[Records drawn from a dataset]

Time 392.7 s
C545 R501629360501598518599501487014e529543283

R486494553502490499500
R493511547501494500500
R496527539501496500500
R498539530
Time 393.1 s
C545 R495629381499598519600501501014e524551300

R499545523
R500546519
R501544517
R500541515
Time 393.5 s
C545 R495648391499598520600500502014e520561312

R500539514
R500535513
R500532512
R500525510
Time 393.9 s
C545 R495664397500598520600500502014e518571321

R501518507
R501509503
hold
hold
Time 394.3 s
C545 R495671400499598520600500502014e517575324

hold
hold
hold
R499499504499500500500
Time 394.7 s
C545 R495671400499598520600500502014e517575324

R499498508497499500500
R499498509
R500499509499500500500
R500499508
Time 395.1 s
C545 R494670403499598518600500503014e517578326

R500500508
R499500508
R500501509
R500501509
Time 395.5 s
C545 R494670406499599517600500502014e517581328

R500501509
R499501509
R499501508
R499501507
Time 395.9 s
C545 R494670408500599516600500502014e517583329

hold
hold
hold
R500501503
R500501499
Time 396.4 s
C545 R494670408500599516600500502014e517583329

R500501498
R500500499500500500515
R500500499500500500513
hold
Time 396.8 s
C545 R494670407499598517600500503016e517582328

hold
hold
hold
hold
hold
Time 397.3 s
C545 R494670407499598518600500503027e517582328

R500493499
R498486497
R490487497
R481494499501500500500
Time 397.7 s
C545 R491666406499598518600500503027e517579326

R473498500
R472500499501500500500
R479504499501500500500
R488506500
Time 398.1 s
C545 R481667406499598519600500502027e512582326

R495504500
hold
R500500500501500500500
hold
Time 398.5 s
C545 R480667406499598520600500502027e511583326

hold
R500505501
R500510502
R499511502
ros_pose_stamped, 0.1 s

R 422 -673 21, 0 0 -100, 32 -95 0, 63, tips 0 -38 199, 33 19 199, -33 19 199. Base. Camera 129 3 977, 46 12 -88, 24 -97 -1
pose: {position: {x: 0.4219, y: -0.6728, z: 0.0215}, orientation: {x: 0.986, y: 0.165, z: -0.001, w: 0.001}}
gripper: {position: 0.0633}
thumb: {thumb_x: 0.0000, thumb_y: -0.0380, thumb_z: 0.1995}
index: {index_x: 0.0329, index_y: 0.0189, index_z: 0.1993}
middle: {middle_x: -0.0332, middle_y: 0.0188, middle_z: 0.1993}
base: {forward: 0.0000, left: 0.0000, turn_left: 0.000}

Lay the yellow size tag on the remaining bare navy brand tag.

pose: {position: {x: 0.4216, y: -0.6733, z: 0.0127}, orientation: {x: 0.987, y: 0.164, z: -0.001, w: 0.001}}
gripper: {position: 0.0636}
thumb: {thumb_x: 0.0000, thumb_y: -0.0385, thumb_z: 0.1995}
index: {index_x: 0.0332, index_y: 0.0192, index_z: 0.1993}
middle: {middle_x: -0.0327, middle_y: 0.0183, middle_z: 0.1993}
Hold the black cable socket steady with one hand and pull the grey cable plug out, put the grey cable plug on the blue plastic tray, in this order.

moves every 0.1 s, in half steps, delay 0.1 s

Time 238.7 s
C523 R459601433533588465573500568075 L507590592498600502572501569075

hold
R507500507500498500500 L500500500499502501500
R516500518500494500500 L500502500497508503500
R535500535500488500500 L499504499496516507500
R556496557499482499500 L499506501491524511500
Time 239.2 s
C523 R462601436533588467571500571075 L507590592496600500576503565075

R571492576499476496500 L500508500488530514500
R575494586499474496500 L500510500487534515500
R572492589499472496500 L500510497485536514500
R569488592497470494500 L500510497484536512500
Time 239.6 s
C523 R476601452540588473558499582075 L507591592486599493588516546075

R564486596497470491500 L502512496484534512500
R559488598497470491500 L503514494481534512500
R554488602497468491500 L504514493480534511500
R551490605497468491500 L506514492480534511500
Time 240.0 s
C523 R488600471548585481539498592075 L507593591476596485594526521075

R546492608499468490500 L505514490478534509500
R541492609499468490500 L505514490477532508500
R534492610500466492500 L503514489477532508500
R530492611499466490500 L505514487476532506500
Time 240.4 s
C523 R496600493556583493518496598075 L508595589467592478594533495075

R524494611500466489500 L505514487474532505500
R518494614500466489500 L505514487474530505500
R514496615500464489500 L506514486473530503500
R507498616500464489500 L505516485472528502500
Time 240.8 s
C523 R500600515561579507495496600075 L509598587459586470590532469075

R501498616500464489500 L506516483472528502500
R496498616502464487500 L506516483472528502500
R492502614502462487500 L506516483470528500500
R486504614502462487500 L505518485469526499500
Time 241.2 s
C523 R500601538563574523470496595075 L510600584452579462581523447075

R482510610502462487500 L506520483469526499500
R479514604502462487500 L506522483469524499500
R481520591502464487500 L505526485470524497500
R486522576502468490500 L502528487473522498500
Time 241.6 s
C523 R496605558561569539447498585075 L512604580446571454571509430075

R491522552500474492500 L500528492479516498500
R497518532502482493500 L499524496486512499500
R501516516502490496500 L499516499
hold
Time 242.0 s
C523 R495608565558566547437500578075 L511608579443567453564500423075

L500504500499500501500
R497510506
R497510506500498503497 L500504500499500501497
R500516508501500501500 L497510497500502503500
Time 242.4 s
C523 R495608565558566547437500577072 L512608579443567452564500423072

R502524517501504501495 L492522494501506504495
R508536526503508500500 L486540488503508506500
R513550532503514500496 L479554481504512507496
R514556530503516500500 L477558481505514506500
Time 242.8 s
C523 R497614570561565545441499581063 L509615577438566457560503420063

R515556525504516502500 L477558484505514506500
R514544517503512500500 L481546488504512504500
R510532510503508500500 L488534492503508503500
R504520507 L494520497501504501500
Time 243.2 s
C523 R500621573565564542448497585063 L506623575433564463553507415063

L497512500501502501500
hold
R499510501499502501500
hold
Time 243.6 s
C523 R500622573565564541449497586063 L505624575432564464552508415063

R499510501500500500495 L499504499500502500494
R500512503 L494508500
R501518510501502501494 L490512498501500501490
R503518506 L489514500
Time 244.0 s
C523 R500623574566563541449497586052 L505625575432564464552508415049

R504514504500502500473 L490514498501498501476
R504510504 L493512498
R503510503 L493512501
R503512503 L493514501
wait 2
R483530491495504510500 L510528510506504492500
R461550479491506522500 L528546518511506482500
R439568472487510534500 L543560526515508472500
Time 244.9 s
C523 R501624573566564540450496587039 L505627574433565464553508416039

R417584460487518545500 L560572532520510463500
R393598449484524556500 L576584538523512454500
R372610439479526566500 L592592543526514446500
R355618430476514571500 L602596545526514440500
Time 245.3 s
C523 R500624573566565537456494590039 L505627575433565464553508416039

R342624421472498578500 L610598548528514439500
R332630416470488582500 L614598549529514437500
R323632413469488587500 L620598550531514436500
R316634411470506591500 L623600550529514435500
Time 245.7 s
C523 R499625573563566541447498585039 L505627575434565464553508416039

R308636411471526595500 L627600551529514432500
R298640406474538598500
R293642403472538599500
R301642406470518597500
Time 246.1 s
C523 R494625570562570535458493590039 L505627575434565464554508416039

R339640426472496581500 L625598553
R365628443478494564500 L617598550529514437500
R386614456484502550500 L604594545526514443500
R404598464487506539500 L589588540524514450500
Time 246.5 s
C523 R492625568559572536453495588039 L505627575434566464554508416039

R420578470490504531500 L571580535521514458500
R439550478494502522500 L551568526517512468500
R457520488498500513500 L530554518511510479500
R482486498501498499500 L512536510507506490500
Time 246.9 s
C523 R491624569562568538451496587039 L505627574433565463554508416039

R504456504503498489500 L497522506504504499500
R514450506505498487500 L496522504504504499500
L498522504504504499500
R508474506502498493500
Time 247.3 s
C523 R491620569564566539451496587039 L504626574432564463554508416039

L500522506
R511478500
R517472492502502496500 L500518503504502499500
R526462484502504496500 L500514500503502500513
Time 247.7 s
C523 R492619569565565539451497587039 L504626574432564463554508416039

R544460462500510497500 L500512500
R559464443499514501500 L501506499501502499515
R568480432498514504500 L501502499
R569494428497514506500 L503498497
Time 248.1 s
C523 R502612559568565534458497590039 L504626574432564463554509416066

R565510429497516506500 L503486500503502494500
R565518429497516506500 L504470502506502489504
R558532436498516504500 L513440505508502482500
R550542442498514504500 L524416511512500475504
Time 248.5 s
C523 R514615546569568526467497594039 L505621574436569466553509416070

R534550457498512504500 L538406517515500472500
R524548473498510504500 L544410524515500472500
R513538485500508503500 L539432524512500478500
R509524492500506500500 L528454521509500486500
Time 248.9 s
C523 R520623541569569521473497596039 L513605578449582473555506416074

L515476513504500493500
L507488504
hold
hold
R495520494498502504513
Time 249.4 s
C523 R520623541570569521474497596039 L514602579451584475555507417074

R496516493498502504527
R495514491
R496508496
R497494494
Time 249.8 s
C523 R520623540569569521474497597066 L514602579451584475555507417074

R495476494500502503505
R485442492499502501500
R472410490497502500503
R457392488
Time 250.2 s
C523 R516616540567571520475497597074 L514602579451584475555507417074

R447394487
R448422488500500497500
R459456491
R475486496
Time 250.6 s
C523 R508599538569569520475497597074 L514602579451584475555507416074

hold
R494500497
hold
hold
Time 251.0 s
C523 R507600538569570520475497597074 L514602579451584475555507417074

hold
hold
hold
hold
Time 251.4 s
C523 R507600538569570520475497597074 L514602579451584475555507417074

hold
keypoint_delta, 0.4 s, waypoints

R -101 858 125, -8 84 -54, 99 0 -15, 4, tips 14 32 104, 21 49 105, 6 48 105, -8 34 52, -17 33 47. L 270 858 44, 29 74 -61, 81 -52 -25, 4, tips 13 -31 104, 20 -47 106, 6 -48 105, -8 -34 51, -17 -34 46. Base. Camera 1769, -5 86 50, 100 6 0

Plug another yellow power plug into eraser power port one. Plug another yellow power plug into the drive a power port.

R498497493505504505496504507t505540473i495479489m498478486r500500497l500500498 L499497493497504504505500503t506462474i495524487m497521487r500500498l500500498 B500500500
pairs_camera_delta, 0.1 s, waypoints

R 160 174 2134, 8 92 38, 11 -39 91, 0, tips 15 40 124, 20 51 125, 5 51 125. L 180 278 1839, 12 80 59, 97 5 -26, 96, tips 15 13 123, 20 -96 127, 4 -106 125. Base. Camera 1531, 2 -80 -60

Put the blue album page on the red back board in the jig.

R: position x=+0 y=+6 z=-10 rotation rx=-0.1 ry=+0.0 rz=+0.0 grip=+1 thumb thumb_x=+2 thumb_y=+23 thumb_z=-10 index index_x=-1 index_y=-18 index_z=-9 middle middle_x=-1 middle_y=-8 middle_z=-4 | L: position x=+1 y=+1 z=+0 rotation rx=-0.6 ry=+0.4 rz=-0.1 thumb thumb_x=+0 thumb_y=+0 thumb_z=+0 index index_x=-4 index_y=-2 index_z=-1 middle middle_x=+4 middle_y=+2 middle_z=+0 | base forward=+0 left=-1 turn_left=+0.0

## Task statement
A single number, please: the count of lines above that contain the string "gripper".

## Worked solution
2